As an unabashed Pittsburgh Steelers fan living deep in enemy territory going on a decade now, I’m used to getting insufferable emails, Facebook posts, and tweets from friends who are unfortunately, New England Patriots fans. I still love my misguided friends despite this complete lapse in judgement.
When I opened my email last week from one of these misguided souls, I was expecting some article slamming the Steelers for their recent embarrassing loss to the Cleveland Browns or some listicle about the wonders of Troy Polamalu’s hair. But it was a link to Public Policy Polling’s annual NFL poll on America’s favorite N.F.L. teams and quarterbacks.
To my delight, 8% of respondents polled said the Steelers were their favorite team while only 6% went for the Pats. (Cowboys and Packers at 12%? Whatever.) I was ready to write a snarky reply to my friend about this gem of empirical information till I got to the last paragraph.
“Michael Vick continues to easily be the least popular NFL QB. 27% pick him to 15% for Ben Roethelisberger. No one else hits double digits on that front” This gave me a bigger aneurysm than watching the Steelers loose to the Raiders in week three!
Here we go again. Michael Vick, convicted dog abuser, is the least liked quarterback in the N.F.L. while Ben Roethlisberger, accused serial rapist, comes in trailing at second place. Nothing ticks me off more than people who minimize or apologize for Ben Roethlisberger’s violent behavior against women.
Here’s a quick refresher. Vick was convicted in 2007 of running a dog fighting ring and served 23 months in Federal prison and served three years of probation. He also had to apply to the N.F.L. Commissioner for reinstatement to play. Vick was suspended indefinitely by the league when he was convicted.
Roethlisberger was accused by a hostess at a Lake Tahoe hotel-casino of rape that occurred in 2008. In 2009 she filed a civil suit against him, rather than a criminal suit because she claimed she was afraid of being fired. The suit was settled out of court.
Not long after, a 20 year- old college student in Georgia accused him of rape. According to the investigation file, the young woman was drunk and claimed that Roethlisberger followed her to a bar bathroom where the rape occurred. The victim’s friend’s statement to police, said the victim was dragged to the VIP section of the bar by Roethlisberger’s ‘bodyguards.’ The women tried to go check on their friend but were blocked from the bathroom by members of Roethlisberger’s entourage, which included two off duty police officers.
The local district attorney did not file charges against Rothlisberger ‘because of the inability to prove that a crime was committed.” There was too little DNA evidence and the young woman dropped the charges because “a criminal trial would be a very intrusive personal experience” and “a public trial would not at all be in her best interest as she goes forward in her life.” according to her statement through her attorney.

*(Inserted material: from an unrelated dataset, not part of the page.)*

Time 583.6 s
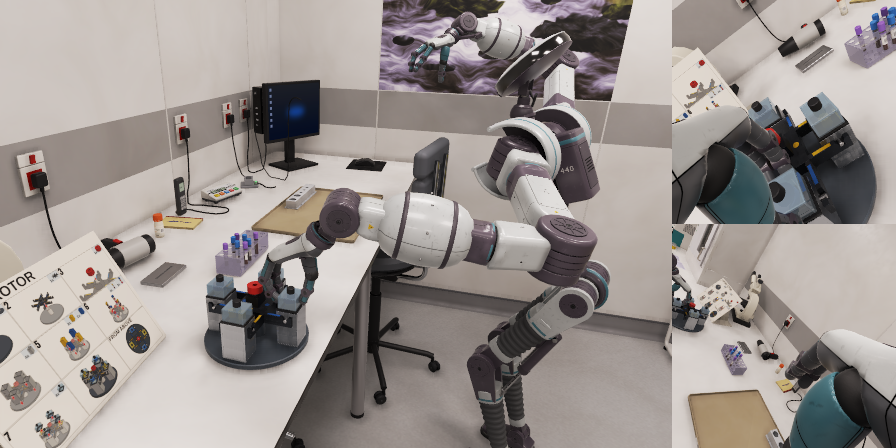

Roethlisberger was suspended for six games (reduced to four) under the NFL’s personal conduct policy for the start of the 2010 season. Pittsburgh company PLB Sports terminated a five-year contract with Roethlisberger as well.
In the two years since Ben got his slap on the wrist and chastised to “grow up” he’s gone on a holy-roller repentance tour, married his ex-girlfriend, and become a father. Swell.
I am repulsed by Vick’s horrific actions against dogs and I do believe that he rightly went to prison for his indefensible behavior. But there is something wrong with a society that on the continuum of morally outrageous conduct, dog fighting is somehow a worse offense than hurting women.
And yes, Roethlisberger was never convicted of rape. But guess what? There are a whole bunch of Roman Catholic priests walking around free who will never be convicted of rape either, let’s not pretend it’s because those guys are innocent too. Systemic change to our laws on how rape cases are prosecuted needs to happen, no doubt. But may I humbly suggest that first we need some righteous anger and a change in mentality that puts the well-being of human women before that of animals?